Yilang Zhang, Neal N. Xiong, Zheng Wei, Xin Yuan, Jian Wang
As a novel method eliminating chromatic aberration on objects, computational color constancy has becoming a fundamental prerequisite for many computer vision applications. Among algorithms performing this task, the learning-based ones have achieved great success in recent years. However, they fail to fully consider the spatial information of images, leaving plenty of room for improvement of the accuracy of illuminant estimation. In this paper, by exploiting the spatial information of images, we propose a color constancy algorithm called Attention Dense Color Constancy (ADCC) using convolutional neural network (CNN). Specifically, based on the 2D log-chrominance histograms of the input images as well as their specially augmented ones, ADCC estimates the illuminant with a self-attention DenseNet.
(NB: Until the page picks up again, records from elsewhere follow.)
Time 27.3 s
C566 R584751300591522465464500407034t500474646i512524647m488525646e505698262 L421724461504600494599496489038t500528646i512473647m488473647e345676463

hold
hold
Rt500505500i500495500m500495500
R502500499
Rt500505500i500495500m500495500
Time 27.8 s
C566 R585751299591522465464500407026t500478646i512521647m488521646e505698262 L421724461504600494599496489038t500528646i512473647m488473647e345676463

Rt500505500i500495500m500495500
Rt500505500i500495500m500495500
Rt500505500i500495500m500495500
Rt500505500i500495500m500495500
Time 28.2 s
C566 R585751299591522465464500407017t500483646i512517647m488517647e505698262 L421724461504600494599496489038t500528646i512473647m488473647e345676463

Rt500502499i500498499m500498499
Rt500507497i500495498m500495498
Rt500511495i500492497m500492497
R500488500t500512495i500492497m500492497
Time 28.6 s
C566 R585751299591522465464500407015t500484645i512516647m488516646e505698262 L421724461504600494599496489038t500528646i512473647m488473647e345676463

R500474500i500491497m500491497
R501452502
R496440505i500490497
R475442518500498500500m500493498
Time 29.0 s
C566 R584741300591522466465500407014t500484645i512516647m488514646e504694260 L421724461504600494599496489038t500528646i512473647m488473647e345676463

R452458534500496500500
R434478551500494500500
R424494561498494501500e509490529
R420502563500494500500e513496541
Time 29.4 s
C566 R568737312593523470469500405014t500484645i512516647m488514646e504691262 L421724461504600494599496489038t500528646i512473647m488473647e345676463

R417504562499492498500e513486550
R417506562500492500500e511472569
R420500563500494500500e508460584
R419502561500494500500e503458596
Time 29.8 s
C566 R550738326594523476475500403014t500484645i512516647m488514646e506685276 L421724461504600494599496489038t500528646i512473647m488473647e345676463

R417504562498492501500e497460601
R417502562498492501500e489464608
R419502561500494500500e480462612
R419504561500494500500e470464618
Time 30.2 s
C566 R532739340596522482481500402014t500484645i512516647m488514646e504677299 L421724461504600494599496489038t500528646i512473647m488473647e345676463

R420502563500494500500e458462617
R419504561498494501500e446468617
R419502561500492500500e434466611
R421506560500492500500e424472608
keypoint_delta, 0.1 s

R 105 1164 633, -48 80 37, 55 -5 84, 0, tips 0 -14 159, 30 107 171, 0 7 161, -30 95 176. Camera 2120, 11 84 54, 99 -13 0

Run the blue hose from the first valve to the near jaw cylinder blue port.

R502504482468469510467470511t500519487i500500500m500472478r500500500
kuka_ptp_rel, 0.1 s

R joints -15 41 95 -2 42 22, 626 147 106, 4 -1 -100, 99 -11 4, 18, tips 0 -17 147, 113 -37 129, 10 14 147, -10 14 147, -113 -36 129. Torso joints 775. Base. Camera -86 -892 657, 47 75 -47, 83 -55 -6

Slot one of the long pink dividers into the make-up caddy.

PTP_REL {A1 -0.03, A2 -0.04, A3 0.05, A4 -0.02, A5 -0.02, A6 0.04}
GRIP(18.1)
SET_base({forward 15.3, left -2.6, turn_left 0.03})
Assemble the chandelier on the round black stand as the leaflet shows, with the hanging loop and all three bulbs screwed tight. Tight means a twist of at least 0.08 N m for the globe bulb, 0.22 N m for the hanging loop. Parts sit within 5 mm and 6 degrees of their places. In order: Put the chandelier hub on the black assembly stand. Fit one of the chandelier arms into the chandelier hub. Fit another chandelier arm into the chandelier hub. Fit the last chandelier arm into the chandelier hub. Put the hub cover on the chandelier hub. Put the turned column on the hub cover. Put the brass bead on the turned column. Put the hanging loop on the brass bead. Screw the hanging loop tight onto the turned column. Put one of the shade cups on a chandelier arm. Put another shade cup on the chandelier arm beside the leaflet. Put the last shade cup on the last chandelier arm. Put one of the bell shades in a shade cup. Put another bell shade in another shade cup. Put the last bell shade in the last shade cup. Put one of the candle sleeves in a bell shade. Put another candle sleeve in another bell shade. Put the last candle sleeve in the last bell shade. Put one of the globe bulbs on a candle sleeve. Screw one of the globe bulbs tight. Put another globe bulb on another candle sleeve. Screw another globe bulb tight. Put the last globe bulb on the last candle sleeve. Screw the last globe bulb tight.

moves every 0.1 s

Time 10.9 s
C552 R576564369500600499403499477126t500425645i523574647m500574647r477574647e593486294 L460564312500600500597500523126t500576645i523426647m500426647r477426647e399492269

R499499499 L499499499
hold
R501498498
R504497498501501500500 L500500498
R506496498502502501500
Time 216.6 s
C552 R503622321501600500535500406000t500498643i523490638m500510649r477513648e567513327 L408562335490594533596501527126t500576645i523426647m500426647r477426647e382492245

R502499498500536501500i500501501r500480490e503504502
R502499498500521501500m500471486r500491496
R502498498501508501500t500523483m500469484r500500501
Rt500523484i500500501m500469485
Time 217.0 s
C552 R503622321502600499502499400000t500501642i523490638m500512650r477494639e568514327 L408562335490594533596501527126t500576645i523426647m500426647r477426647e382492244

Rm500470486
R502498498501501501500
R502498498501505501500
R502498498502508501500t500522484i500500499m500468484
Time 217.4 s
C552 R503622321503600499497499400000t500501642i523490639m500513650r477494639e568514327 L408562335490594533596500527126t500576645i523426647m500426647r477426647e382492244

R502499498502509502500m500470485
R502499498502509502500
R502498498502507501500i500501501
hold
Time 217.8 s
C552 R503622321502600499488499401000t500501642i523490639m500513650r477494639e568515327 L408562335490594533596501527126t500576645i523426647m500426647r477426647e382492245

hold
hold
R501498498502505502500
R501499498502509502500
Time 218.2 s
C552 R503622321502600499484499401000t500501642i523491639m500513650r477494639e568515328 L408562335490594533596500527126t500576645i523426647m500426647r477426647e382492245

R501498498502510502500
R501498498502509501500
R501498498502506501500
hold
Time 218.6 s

The augmented images help to tell apart the edge gradients, edge pixels and non-edge ones in log-histogram, which contribute significantly to the feature extraction and color-ambiguity elimination, thereby advancing the accuracy of illuminant estimation. Simulations and experiments on benchmark datasets demonstrate that the proposed algorithm is effective for illuminant estimation compared to the state-of-the-art methods. Thus, ADCC offers great potential in promoting applications of smart cities, such as smart camera, where color is an important factor for distinguishing objects.